Plan or permit amendments. Any proposed modifications to approved plans, construction schedules or alterations to accepted sequencing of land-disturbing site activities shall be approved by the Village Board or Village Engineer in consultation with the plan review agency prior to implementation of said changes.[13]
[13]
Editor's Note: Amended at time of adoption of Code (see Ch. 1, General Provisions, Art. II).
H. 
Enforcement.
(1) 
Stop-work order.
(a) 
Whenever the Village Board or Village Engineer finds any noncompliance with the provisions of this chapter, the Village Board or Village Engineer shall attempt to communicate with the owner or person performing the work to obtain immediate and voluntary compliance if such person is readily available. If the owner or person performing the work is not readily available, that person refuses to voluntarily comply immediately or the noncompliance presents an imminent danger or will cause or threatens to cause bodily injury or damage to off-site property, including but not limited to off-site runoff, the Village Board or Village Engineer shall post in a conspicuous place on the premises a stop-work order, which shall cause all activity not necessary to correct the noncompliance to cease until the noncompliance is corrected.[14]
[14]
Editor's Note: Amended at time of adoption of Code (see Ch. 1, General Provisions, Art. II).
(b) 
The stop-work order shall provide the following information: date of issuance, an adequate identification of the property subject to the stop-work order, reason for posting and the signature of the inspector posting the card.[15]
[15]
Editor's Note: Amended at time of adoption of Code (see Ch. 1, General Provisions, Art. II).
(c) 
The unauthorized removal of the stop-work order from the premises shall be a violation of this chapter.
(2) 
In addition to posting a stop-work order, the Village Board or Village Engineer shall provide notification to the owner or contractor by personal service, written notice by certified mail, or facsimile transmission.[16]
(a) 
The permittee, landowner and contractor shall have 24 hours from the time and date of notification by the Village Board or Village Engineer to correct any noncompliance with the plan when notification is by either personal communication of noncompliance to the owner or contractor or their respective agents or written notice sent by certified mail to the owner or contractor.
(b) 
If notice is not provided under Subsection H(2)(a), the permittee and landowner shall have 72 hours to correct any noncompliance with the plan when notification is by posting notice in a conspicuous place on the site or sending notice by facsimile transmission to the owner or contractor.
[16]
Editor's Note: Amended at time of adoption of Code (see Ch. 1, General Provisions, Art. II).
(3) 
If any noncompliance is not corrected within the time periods specified in Subsection H(2)(a) or (b), the permittee and landowner authorize the Village Board or Village Engineer to take any action, to perform any work, or commence any operations necessary to correct conditions upon the subject property where notice of noncompliance has been issued to bring the property into conformance with plan requirements.

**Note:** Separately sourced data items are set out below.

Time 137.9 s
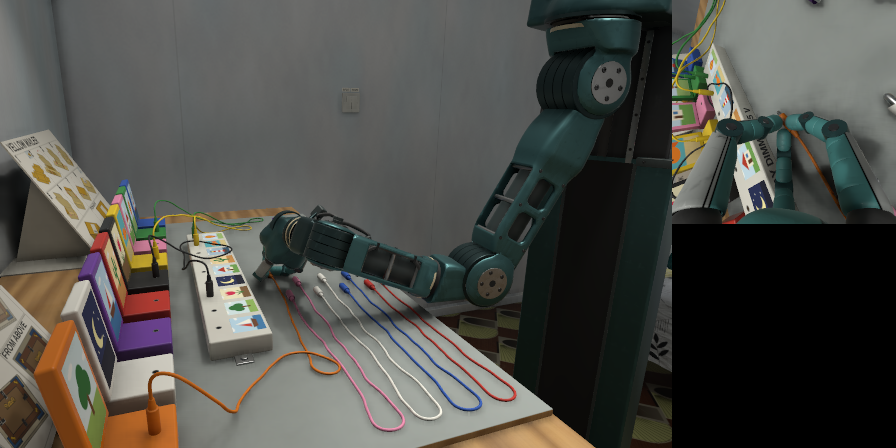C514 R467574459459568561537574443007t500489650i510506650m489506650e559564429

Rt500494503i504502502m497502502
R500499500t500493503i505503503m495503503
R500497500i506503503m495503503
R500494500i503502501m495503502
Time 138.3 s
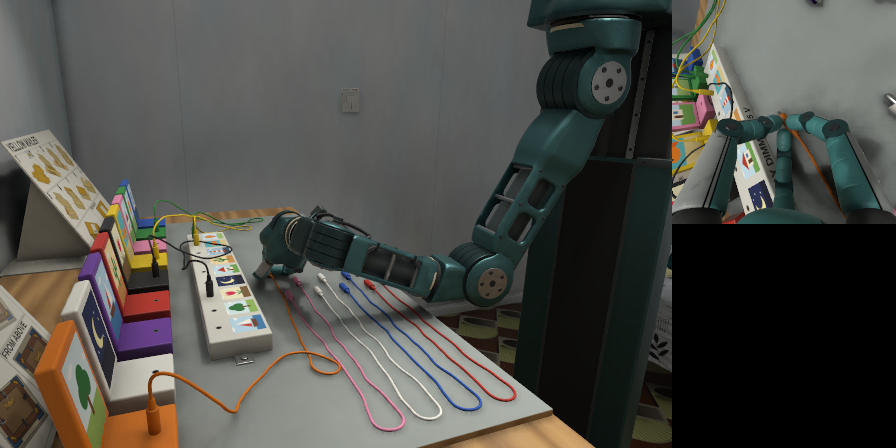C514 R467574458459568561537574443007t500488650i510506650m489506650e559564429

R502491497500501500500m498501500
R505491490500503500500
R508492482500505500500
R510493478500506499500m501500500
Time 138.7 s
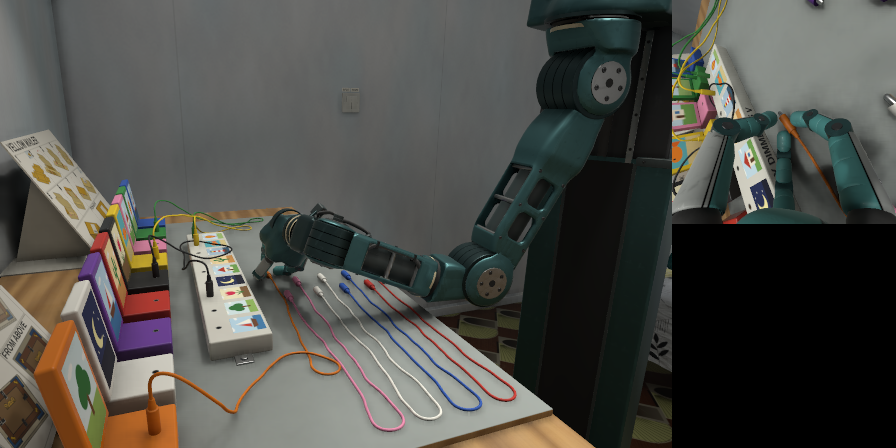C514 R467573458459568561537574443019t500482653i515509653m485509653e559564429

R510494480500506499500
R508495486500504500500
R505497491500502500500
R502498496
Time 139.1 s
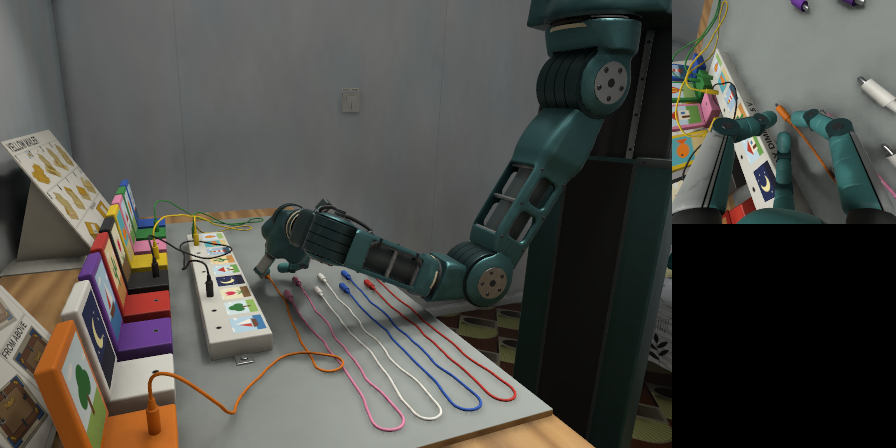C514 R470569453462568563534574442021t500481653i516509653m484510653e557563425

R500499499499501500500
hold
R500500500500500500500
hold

The permittee and landowner further consent to reimburse the Village for the total costs and expenses of the aforementioned actions; said reimbursement may be collected as a special charge upon the property for current services rendered as provided by law.[17]
[17]
Editor's Note: Amended at time of adoption of Code (see Ch. 1, General Provisions, Art. II).
(4) 
If the permittee has filed an appeal under § 275-14A(1) prior to the expiration of the time for compliance under Subsection H(2), the Village Board or Village Engineer may take action, perform work or correct conditions only to the extent necessary to protect against or correct an imminent hazard or a condition that will cause or threatens to cause personal injury or damage to off-site property.[18]
[18]
Editor's Note: Amended at time of adoption of Code (see Ch. 1, General Provisions, Art. II).
I. 
Penalties.
(1) 
Any person or persons, firm, company or corporation, owner, occupant or other user of the premises who violates, disobeys, omits, neglects or refuses to comply with or resists the enforcement of any of the provisions of this chapter shall be subject to a forfeiture as set forth in § 1-4 of this Code, together with the costs of prosecution, penalty assessments, and jail assessments, and, in default of payment of such forfeiture and costs of prosecution, shall be imprisoned in the county jail until such forfeiture and costs are paid, but not exceeding 30 days. Each day that a violation exists shall constitute a separate offense.[19]
[19]
Editor's Note: Amended at time of adoption of Code (see Ch. 1, General Provisions, Art. II).
(2) 
Any person who has the ability to pay any forfeiture entered against him or her under this chapter but refuses to do so may be confined in the county jail until such forfeiture is paid, but in no event to exceed 30 days. In determining whether an individual has the ability to pay a forfeiture, all items of income and all assets may be considered regardless of whether or not such income or assets are subject to garnishment, lien or attachment by creditors.
(3) 
As a substitute for or as an addition to forfeiture actions under Subsection I(1) or corrective action under Subsection H(3), the Municipal Attorney is authorized to seek enforcement of any part of this chapter by court action seeking injunctive relief. It shall not be necessary for the Village Board or Village Engineer to take corrective action or prosecute for forfeiture before resorting to injunctive relief.[20]
[20]
Editor's Note: Amended at time of adoption of Code (see Ch. 1, General Provisions, Art. II).
J. 
Fees. The permit fee shall be payable at the time an application for either an erosion control or a stormwater management permit, or both, is submitted.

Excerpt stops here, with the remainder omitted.